O, B RUIN ! O, Bruin! come back to thy chain,
Nor seek thy far home o'er the mountain again,
For the mother that bore thee will know thee no more,
And thy brother cubs drive thee away from the door.

Why would'st thou return where thou nightly must howl
In thy hunger, as through the dark forest you prowl
To fight the wild bees for their hoard of sweet food,
Or spoil thy teeth cracking the nuts of the wood?
What a life thou hast led since thou haply wast caught,
And here to this sweet little valley wast brought!
Its blest waters thy drink, its rich dainties thy fare:
What more could be wished for man, woman, or bear?

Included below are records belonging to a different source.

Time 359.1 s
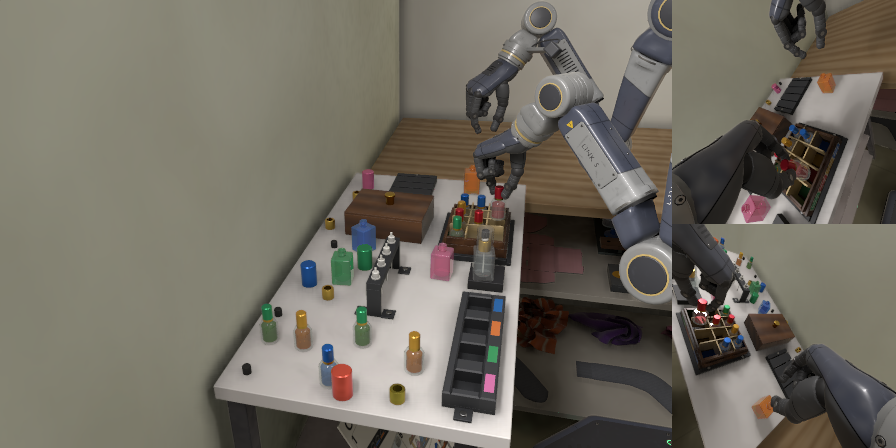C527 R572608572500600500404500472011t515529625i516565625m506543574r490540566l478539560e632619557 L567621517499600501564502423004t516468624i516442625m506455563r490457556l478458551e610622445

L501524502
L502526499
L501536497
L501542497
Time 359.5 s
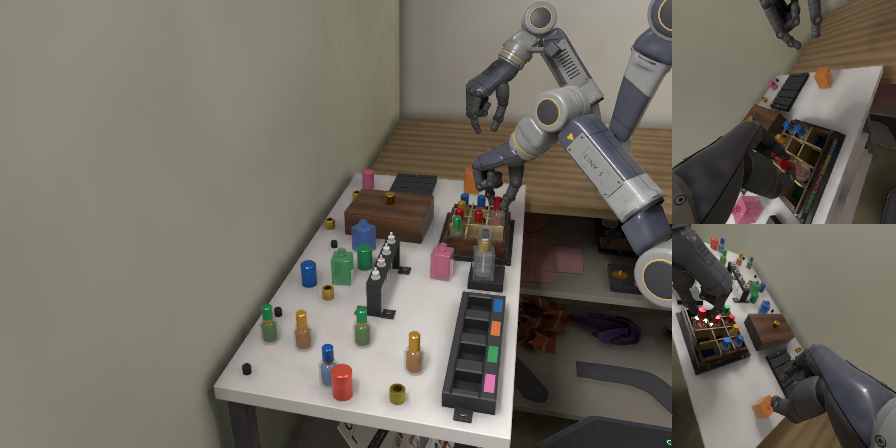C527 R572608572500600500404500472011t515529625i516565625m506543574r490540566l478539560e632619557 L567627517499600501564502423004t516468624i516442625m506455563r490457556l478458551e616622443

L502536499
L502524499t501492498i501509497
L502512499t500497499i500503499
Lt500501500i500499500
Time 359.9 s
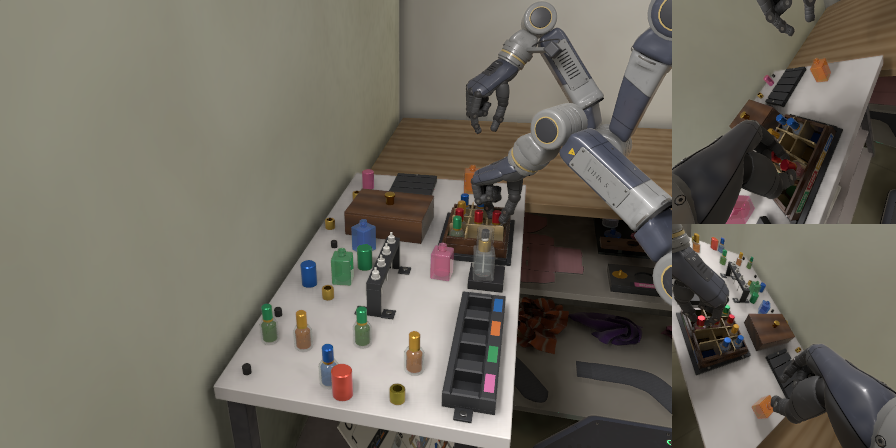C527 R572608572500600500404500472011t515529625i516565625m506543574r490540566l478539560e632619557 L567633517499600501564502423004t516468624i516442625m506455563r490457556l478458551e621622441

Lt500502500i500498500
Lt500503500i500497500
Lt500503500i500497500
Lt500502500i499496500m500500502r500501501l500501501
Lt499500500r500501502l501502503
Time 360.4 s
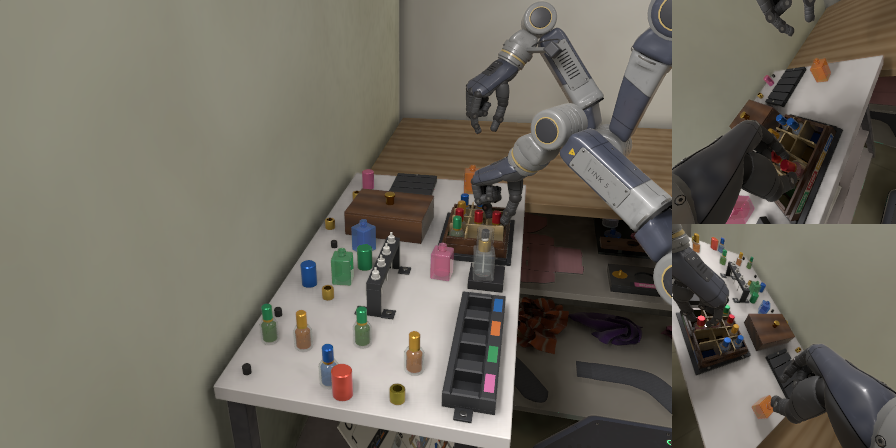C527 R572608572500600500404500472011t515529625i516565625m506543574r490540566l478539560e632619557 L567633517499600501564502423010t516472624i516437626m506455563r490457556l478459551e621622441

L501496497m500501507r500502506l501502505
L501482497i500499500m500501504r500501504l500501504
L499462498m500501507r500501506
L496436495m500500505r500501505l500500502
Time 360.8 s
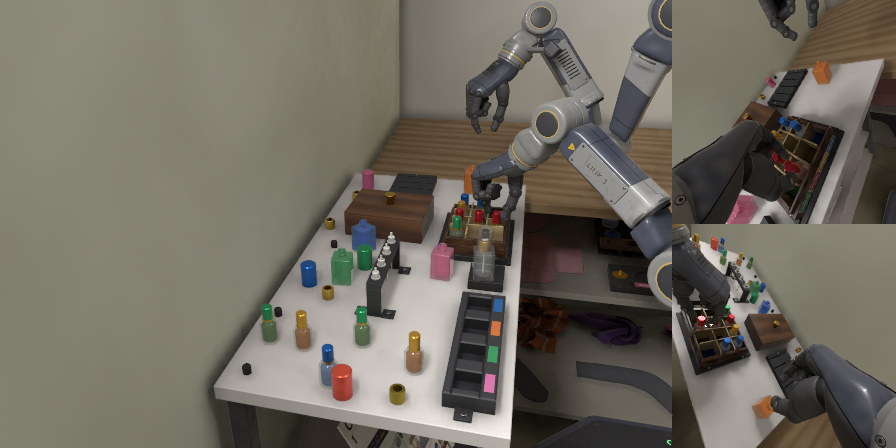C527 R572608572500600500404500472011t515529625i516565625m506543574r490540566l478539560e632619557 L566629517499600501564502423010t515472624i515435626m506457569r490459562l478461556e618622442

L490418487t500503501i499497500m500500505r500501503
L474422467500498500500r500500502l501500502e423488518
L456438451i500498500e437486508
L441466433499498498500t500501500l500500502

It is true you are tied; but, Bruin, you know
It is all for your good that you are kept so;
How many are here who would gladly agree
To be tied to a tree, could they fatten like thee.

We have tamed you, and fed you, and now, you are here,
Your polite education engages our care;
Your manners are mended, some clever things taught,
But greater attainments are still to be sought.

Carusi is here, and shall teach you to dance,
How to enter the ball-room, and bow, and advance
To the ladies, who sit in a beautiful row,
Each waiting to see if the bear 'll be her beau.

Then the waltzing — O, Bruin! think only of that,
Of a lady's bare arms with thy bear arms enwrapt;
Thy bear-skin, her bare skin shall touch; O! what bear
Can bear any pleasure with this to compare?

And think of thy paws — when the dancing is done,
And the summer is o'er, and the ladies are gone,
Through the long winter nights, when the snow flakes fall thick,
Thy lady-pressed paws will be luscious to lick.